While all the policies we have considered so far act at the population-level, bet-hedging has been proposed as an adaptive strategy in fluctuating environments [26]. With bet-hedging, different fractions of the population are tuned to different environment conditions, and these cellular states can be inherited through several generations through epigenetic mechanisms [26]. Previously, a bet-hedging policy was shown in simulation to give increased fitness when the bethedging proportions matched the frequencies of the environ-ment’s fluctuations [25] (in that study, bet-hedging was referred to as “carry-over”). However, as we discussed above, there is no way for a population of cells to know these probabilities in advance. Our real-time inference scheme lends itself to a bet-hedging policy where the fraction of cells devoted to an environmental state is determined by the posterior predictive probability of this state, which is learned in real-time. Using a growth fitness simulation in the same meta-changing environments, we found that a bethedging posterior predictive policy performs similarly to its population-level counterpart and outperforms a random bethedging policy (Figure S3). Real-time probabilistic inference therefore gives us a principled approach for adaptively setting bet-hedging proportions.

### Adapting to multi-nutrient meta-changing environments

In natural nutrient environments, unlike in most laboratory conditions, multiple nutrients that can be metabolized by cells may be available. We next asked how distinct growth strategies would do in such multi-nutrient environments.

We analyzed Markov environments with three nutrients—glucose, galactose and maltose—that many yeast strains can grow on as primary carbon sources (as shown in Figure S1). Three qualitatively distinct environments generated by varying the transition probabilities that control these environments are shown in Figure 5A. The first environment has “persistent” stretches of each of the nutrients, the second is a mixture of periodic glucose-galactose switches and persistent maltose states, and the third is one where the presence of glucose signals an upcoming stretch of galactose, while galactose signals an upcoming persistent maltose stretch (Figure 5). Even with only three nutrients, qualitatively rich environments such as these can be constructed.

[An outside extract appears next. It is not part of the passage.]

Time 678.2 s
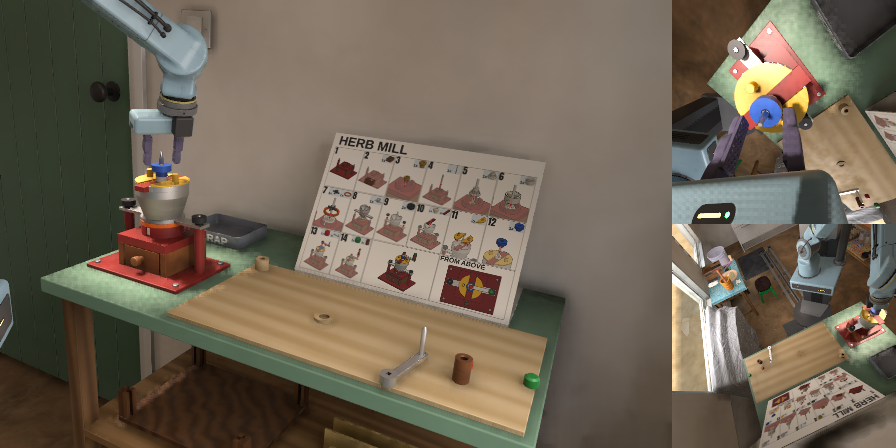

For fitness comparisons of growth policies, we considered meta-changing environments that switch between the second and third multi-nutrient environments shown in Figure 5A. These switches, as in previous meta-changing environments, are governed by two transition probabilities, *p*_{1} and *p*_{2} (Figure 5B, top). It’s straightforward to apply the posterior predictive policy to multi-nutrient environments by running real-time inference using a version of our Bayesian model that assumes three rather than two nutrient states. We compared the growth performance of this posterior predictive policy to that of the plastic, random and glucose-only policies for different settings of *p*_{1} and *p*_{2} (Figure 5B). In all cases, the posterior predictive policy produced larger population sizes than other policies.

### Molecular circuit design for inference-based adaptation

Our results suggest that cell populations that use a probabilistic inference-based growth strategy can achieve greater fitness, but it’s not clear how such a strategy can be realized in molecular circuits. We next asked if the particle filtering algorithm can guide the design of molecular circuits that implement the posterior predictive strategy.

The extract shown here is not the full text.